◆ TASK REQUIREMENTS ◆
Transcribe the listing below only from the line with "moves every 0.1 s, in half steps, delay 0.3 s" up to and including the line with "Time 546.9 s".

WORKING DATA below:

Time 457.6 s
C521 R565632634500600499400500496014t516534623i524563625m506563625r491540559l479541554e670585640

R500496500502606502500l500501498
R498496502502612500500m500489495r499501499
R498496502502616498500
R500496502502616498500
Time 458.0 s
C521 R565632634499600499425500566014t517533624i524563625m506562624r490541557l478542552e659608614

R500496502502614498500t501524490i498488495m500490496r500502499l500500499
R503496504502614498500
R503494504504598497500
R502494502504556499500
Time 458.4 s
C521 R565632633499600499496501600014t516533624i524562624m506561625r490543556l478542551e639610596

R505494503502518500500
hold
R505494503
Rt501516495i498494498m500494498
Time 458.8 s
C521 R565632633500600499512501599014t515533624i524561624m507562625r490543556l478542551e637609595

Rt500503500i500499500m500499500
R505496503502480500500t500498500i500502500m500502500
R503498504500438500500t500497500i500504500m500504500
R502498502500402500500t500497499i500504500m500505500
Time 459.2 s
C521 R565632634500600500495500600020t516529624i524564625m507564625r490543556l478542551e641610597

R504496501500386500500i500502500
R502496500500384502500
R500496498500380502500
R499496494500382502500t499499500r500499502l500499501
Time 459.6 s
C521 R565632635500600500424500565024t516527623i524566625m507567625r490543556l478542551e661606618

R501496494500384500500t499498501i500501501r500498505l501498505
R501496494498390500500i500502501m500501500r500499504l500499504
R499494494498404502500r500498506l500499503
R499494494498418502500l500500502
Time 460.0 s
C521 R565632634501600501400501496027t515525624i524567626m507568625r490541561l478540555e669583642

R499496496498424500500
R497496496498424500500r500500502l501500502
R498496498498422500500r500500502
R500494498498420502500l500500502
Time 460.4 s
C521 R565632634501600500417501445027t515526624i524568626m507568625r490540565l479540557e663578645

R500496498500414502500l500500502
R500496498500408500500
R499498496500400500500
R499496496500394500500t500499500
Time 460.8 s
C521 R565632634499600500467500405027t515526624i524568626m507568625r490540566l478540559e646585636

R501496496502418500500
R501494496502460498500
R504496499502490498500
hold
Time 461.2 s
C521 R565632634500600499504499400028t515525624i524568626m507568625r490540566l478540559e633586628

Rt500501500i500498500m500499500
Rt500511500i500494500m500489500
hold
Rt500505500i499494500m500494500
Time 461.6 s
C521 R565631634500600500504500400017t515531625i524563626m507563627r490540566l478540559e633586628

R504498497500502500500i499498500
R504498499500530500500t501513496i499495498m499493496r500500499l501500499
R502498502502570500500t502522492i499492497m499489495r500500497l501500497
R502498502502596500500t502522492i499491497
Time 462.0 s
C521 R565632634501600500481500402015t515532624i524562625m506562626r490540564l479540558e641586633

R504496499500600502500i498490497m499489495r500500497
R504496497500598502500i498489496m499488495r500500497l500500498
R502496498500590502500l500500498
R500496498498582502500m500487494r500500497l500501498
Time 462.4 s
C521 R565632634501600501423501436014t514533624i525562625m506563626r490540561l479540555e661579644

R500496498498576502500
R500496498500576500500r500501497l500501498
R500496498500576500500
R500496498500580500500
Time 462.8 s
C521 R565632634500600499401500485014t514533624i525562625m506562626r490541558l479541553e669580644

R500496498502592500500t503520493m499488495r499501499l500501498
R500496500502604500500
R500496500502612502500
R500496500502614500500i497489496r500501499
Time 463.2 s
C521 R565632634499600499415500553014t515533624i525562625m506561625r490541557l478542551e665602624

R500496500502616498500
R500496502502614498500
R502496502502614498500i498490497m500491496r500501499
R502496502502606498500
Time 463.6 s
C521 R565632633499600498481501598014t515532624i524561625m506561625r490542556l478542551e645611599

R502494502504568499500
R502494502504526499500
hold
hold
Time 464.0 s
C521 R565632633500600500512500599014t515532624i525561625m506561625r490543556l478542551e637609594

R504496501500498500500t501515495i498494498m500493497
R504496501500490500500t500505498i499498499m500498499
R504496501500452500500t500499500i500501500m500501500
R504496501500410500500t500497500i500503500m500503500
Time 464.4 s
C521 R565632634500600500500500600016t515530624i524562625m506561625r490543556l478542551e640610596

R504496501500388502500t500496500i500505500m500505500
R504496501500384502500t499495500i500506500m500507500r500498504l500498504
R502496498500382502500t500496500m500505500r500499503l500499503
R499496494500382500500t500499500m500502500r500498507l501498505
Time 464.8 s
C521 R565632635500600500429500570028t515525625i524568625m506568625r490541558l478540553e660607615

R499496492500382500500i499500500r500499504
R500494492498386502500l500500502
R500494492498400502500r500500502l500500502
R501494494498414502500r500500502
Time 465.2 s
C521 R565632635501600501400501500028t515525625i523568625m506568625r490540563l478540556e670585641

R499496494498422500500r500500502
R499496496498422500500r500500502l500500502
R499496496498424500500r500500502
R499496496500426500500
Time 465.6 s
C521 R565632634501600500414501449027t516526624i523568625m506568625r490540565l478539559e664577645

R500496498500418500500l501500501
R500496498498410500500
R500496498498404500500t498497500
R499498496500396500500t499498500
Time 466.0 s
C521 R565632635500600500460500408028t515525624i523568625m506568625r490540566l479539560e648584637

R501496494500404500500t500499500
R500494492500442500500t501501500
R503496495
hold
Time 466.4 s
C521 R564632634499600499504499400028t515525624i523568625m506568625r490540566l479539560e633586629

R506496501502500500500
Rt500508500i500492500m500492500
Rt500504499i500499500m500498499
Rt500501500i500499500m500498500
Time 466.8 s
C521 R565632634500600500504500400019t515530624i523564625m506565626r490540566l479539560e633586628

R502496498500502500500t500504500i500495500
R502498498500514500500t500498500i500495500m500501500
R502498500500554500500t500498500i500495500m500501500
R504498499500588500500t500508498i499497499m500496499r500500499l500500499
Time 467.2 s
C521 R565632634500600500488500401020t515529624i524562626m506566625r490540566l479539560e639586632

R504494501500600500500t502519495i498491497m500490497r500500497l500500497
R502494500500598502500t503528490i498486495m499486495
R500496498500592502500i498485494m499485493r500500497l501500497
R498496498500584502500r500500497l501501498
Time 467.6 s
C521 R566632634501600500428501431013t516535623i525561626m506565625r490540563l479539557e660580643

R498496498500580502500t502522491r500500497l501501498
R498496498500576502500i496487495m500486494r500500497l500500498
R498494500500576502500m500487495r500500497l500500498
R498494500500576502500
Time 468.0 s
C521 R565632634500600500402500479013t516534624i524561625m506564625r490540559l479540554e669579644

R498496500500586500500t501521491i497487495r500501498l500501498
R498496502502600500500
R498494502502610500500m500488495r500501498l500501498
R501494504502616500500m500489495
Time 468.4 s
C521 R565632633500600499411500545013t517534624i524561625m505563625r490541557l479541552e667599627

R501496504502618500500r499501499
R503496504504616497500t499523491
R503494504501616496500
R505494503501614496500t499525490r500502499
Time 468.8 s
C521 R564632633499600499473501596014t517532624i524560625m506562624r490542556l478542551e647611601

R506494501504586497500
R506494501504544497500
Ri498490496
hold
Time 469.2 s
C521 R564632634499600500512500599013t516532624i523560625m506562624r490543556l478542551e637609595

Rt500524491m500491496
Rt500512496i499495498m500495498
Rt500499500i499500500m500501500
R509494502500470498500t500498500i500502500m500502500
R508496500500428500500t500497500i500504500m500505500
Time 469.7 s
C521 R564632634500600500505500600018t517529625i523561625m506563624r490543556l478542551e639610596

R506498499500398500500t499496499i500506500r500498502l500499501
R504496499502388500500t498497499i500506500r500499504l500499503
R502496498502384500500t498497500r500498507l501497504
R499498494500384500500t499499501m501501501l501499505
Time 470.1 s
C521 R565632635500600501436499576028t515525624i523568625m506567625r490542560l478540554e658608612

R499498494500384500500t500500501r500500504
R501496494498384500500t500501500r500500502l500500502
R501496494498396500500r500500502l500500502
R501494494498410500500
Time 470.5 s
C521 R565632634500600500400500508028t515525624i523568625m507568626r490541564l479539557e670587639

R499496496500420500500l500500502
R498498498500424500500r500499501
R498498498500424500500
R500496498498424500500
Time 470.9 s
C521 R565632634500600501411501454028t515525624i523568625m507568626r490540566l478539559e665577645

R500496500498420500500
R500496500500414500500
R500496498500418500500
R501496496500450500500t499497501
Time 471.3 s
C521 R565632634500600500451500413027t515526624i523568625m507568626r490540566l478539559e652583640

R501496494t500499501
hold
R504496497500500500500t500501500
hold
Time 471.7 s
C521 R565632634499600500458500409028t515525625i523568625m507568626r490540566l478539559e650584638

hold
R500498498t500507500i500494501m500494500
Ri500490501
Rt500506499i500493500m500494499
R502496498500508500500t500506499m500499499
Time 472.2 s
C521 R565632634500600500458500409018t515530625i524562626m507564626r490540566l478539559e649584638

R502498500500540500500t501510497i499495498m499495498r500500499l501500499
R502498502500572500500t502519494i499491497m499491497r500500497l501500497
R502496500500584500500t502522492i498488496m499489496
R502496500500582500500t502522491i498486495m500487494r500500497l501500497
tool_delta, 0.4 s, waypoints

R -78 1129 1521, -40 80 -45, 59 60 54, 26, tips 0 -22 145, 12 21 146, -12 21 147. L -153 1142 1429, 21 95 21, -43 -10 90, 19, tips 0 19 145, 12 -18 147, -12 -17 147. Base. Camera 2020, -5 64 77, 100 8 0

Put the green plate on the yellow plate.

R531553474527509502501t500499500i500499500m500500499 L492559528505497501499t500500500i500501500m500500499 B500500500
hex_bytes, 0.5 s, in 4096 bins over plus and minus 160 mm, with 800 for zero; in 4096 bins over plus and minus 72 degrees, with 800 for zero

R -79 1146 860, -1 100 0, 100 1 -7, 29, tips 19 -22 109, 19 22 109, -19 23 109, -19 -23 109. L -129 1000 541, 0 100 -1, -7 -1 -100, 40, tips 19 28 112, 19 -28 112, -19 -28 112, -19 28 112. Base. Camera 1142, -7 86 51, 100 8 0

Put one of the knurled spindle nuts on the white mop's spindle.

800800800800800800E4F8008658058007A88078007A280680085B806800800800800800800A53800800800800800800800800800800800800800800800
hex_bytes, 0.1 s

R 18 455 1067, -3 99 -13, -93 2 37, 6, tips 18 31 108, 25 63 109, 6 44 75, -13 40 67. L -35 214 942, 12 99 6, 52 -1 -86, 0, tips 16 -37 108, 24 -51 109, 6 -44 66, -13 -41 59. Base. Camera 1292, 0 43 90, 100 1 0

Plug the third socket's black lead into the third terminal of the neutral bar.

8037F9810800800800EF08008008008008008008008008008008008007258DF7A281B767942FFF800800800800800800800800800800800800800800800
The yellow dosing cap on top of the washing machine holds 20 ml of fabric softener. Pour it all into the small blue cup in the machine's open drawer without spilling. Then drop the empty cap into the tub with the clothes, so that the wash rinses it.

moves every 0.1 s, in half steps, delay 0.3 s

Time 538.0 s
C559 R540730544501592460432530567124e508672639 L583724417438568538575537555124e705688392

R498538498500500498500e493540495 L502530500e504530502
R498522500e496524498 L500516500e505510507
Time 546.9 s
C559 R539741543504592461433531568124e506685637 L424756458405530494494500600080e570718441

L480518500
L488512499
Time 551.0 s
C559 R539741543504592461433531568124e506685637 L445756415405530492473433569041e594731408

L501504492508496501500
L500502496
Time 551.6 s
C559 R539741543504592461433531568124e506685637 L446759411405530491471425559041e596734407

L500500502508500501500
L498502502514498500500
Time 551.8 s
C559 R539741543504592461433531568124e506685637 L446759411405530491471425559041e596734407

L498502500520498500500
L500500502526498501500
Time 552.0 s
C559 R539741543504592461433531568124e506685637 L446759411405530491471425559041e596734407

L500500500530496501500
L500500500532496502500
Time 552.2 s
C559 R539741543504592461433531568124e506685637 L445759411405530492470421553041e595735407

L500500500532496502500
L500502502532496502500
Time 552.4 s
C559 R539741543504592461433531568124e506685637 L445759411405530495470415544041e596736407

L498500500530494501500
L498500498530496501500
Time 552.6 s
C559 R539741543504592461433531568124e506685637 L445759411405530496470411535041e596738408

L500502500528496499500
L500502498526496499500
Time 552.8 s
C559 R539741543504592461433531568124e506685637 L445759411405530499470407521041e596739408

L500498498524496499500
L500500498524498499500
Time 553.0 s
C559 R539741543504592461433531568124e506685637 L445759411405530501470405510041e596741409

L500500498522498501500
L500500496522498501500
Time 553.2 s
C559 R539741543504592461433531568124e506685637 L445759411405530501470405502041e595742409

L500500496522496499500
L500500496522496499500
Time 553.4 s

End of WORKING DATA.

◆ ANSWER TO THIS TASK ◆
moves every 0.1 s, in half steps, delay 0.3 s

Time 538.0 s
C559 R540730544501592460432530567124e508672639 L583724417438568538575537555124e705688392

R498538498500500498500e493540495 L502530500e504530502
R498522500e496524498 L500516500e505510507
Time 546.9 s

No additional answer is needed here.